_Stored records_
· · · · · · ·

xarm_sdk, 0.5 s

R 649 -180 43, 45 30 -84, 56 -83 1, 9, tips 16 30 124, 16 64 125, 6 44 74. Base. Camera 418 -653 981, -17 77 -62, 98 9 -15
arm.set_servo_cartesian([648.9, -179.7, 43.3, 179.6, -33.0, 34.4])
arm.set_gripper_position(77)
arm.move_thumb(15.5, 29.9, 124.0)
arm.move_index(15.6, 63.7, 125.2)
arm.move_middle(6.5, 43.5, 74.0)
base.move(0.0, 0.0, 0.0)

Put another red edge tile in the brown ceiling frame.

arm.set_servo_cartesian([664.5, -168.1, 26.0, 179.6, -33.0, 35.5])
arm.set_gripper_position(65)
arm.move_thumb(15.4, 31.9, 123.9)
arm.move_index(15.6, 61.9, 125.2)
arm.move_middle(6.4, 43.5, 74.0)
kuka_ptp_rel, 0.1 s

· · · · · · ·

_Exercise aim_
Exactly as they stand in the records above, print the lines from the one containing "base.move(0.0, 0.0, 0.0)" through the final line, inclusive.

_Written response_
base.move(0.0, 0.0, 0.0)

Put another red edge tile in the brown ceiling frame.

arm.set_servo_cartesian([664.5, -168.1, 26.0, 179.6, -33.0, 35.5])
arm.set_gripper_position(65)
arm.move_thumb(15.4, 31.9, 123.9)
arm.move_index(15.6, 61.9, 125.2)
arm.move_middle(6.4, 43.5, 74.0)
kuka_ptp_rel, 0.1 s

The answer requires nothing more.